Indonesia gold prices fall on rupiah appreciation

Indonesia’s gold prices slid to IDR 2,541,000/gram as the rupiah (IDR=X) firmed to 15,700 and XAUUSD fell near $2,085/oz; EIDO inflows and steady 10‑year yields at 6.8% highlight rotation from bullion hedges toward domestic financial assets.

Indonesia gold prices fall on rupiah appreciation

Retail gold prices in Indonesia fell sharply on 23 October 2025, signalling a recalibration in household asset preference and highlighting the interplay between currency strength, global commodity pricing, and local macro conditions. Pegadaian-listed one-gram 24K bars closed at IDR 2,541,000 per gram, a drop of nearly 15% from cyclical highs above IDR 3,000,000 recorded in May 2025. The rupiah (IDR=X) appreciated to 15,700 per USD in the same week, while global spot gold (XAUUSD) slipped to $2,085 per ounce. These developments collectively compressed the domestic gold premium and reduced hedging demand.

The primary catalyst for this gold price correction is the strengthening of the rupiah. As the IDR gained 1.5% against the US dollar over October, imported gold became less expensive, with the pass-through effect typically one-to-one in the absence of global price shocks. This currency appreciation was reinforced by continued capital inflows, with net portfolio investments in Indonesian equities and government bonds supporting the currency and reducing the incentive for households to hold gold as a defensive asset. Bank Indonesia maintained the policy rate at 6.25%, anchoring expectations and helping keep headline inflation at 2.6% year on year in September 2025. These macro anchors constrained upward pressure on local gold prices and encouraged asset rotation toward deposits and equities.

Retail gold in Indonesia traditionally serves as an inflation and currency hedge, especially when volatility in the rupiah or CPI expectations rise. However, the recent drop in gram prices has shifted household allocation away from bullion. Industry data for Q3 2025 show a 4% contraction in retail gold sales volumes, while flows into time deposits, unit-linked insurance, and listed equities expanded. For the financial sector, this adjustment supports domestic liquidity and lowers the risk of sudden bullion import surges that could widen the current account deficit. Indonesia posted a preliminary current account surplus of 1.1% of GDP in Q3 2025, helped by reduced gold import demand and strong non-oil-and-gas export receipts.

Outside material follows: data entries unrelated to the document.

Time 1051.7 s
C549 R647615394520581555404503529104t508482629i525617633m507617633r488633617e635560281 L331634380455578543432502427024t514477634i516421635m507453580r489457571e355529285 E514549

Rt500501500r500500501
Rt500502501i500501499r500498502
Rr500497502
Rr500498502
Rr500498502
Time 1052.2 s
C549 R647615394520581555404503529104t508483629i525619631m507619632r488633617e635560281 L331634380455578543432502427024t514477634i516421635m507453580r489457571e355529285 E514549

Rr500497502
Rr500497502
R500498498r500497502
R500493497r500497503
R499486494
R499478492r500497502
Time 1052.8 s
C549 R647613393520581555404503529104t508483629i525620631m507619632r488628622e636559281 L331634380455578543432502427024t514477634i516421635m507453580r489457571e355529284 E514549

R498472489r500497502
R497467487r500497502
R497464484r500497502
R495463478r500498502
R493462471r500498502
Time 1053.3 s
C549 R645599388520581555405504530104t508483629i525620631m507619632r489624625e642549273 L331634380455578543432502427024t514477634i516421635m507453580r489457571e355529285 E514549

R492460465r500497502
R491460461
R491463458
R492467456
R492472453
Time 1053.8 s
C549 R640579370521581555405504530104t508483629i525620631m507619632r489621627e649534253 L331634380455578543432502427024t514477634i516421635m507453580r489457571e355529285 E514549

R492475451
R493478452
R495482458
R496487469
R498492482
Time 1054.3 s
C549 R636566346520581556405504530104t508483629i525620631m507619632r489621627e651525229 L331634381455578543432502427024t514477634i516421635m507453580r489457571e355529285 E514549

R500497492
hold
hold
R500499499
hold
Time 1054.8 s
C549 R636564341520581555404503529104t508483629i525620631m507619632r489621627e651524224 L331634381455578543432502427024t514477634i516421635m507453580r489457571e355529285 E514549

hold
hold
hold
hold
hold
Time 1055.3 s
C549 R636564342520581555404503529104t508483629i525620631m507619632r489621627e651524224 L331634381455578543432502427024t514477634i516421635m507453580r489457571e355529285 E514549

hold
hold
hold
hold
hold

From a market structure perspective, the decline in local gold prices coincided with relatively stable Indonesian sovereign yields—10-year government bonds traded at 6.8% in October 2025. This stability, in combination with rupiah appreciation and subdued inflation, has compressed risk premia and sustained investor appetite for rupiah-denominated assets. For global investors, these signals were visible in the iShares MSCI Indonesia ETF (EIDO), which attracted net inflows during the month, and in the relative underperformance of the VanEck Gold Miners ETF (GDX), reflecting a rotation from defensive commodity hedges to productive domestic assets. These trends align Indonesia with other emerging markets experiencing similar shifts in the wake of currency stabilization and real yield resilience.

Looking ahead, risks remain quantifiable and time-bound. A reversal in the rupiah—if it depreciates past 16,200 per USD—or a sharp rally in global gold prices above $2,200 per ounce would likely reignite retail hedging demand and push gram prices back above IDR 2,750,000. Historical sensitivity analysis suggests a 1% IDR depreciation can result in a 0.8% increase in local gold prices within a week. On the upside, if the rupiah remains firm, CPI stays below 3%, and the current account maintains a surplus, gold demand is likely to stagnate or contract, freeing up domestic savings for capital market expansion and supporting local asset valuations.

For market participants, indicators to monitor through Q1 2026 include the 24K gram price (targeting below IDR 2,600,000), USD/IDR exchange (maintaining above 15,800), 10-year bond yields (anchored below 7%), and current account balances (surplus >1% of GDP). These markers will confirm whether Indonesia’s household asset allocation continues its pivot from gold to financial instruments.